Regards croisés sur Henri Kissinger, « Diplomate de légende » pour les Chinois et « criminel de guerre » pour ses détracteurs

« Realpolitik » et froideur des rapport de forces.

La vérité est que l’approche de la Chine par Kissinger entre 1969 et 1973, période pendant laquelle, au cœur du pouvoir américain, il eut la capacité d’influer sur le cours de la guerre froide, symbolise sa vision de la stratégie des « plaques tectoniques », s’embarrassant peu des détails.

Pour ses admirateurs, elle est l’exemple abouti de la « realpolitik » pragmatique, dont le promoteur historique dans l’Europe d’après la révolution française, secouée par les guerres napoléoniennes, fut le Ministre des Affaires étrangères, puis Chancelier d’Autriche (1809-1848), le Prince Metternich – chantre conservateur de « l’équilibre des puissances ».

Kissinger en avait fait l’un des sujets de sa thèse de doctorat à Harvard en 1954 à 31 ans, alors qu’il était déjà employé par le FBI, après avoir, en 1945 à 22 ans, participé avec l’armée américaine à la découverte des camps de la mort nazis. La thèse intitulée « Paix, légitimité et équilibre - Une étude des qualités d’hommes d’État de Castlereagh et Metternich. », étudiait un contraste entre la froide habileté machiavélique et l’autoritarisme cynique.

Autant Metternich était admiré et brillant, autant le Vicomte de Castlereagh, ministre des Affaires étrangères de l’Empire britannique pendant le Congrès de Vienne et jusqu’en 1822, date de son suicide, était violemment critiqué pour son conservatisme brutal et sans pitié.

A côté des nombreux admirateurs de « l’establishment » et des diplomates laudateurs qui, à sa mort, font l’éloge de Kissinger et de ses talents de négociateur innovant, capable de trouver un chemin pragmatique et concret au milieu des pires tensions stratégiques, ses détracteurs l’accusent d’immoralité cynique, parfois bien pire. Le 1er décembre en France, le journal l’Humanité titrait « Mort d’un criminel de guerre ».

L’analyse reprenait entre autres celles de l’Américain Seymour Hersh (« The price of power » - 1984 – et du Britannique Christopher Hitchens « The trial of Henry Kissinger » 2012, ou encore, publiée le jour de son centième anniversaire, le 27 mai 2023 dans The Guardian, la violente charge de Bhaskar Sunkara et Jonah Walters qui décrivent ses habiletés politiques, son pouvoir de séduction et ses duplicités.

Ces dernières sont, disent-ils, louées par ses « puissants amis Américains », tandis que le reste de la planète le voit comme « un criminel de guerre » (lire : Henry Kissinger turns 100 this week. He should be ashamed to be seen in public).

On y retrouve, les massacres au Bangladesh (1971), cités plus haut, les tapis de bombes dévastateurs sur le Laos et le Cambodge (1964-1973), et le coup d’État contre Allende au Chili (1973).

Dans l’imaginaire des catastrophes américaines des années soixante-dix, la stratégie de Kissinger au Vietnam où il a, à coup de bombardements massifs, tenté de briser la volonté du Viêt-Cong, alors même qu’il aurait pu signer la paix lors des pourparlers de 1968, tient une place douloureuse.
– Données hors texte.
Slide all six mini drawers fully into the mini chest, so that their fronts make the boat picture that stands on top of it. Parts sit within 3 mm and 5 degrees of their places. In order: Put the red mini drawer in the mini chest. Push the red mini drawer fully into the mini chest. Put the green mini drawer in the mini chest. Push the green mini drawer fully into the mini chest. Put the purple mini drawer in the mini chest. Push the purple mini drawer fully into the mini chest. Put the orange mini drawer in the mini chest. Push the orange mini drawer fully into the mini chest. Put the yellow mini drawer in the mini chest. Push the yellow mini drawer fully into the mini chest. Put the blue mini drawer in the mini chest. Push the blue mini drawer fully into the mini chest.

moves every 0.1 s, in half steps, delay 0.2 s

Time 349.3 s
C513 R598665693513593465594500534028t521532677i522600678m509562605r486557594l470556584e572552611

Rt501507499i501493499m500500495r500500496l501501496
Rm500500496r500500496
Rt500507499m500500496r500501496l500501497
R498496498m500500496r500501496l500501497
Ses critiques lui reprochèrent son obstination, la sous-estimation de la résilience du Viêt-Cong – « Un pays de la catégorie du Vietnam », disait-il, « doit bien avoir un point de rupture » - et sa foi arrogante envers ses propres capacités de négociation.

Le résultat de la prolongation de la guerre décidée en réponse à l’offensive du Têt en janvier 1968 qui tua 2000 américains, fut un carnage inutile. Et chacun voit bien aujourd’hui que, compte tenu du dénouement de la guerre, le 30 avril 1975, il aurait pu être évité.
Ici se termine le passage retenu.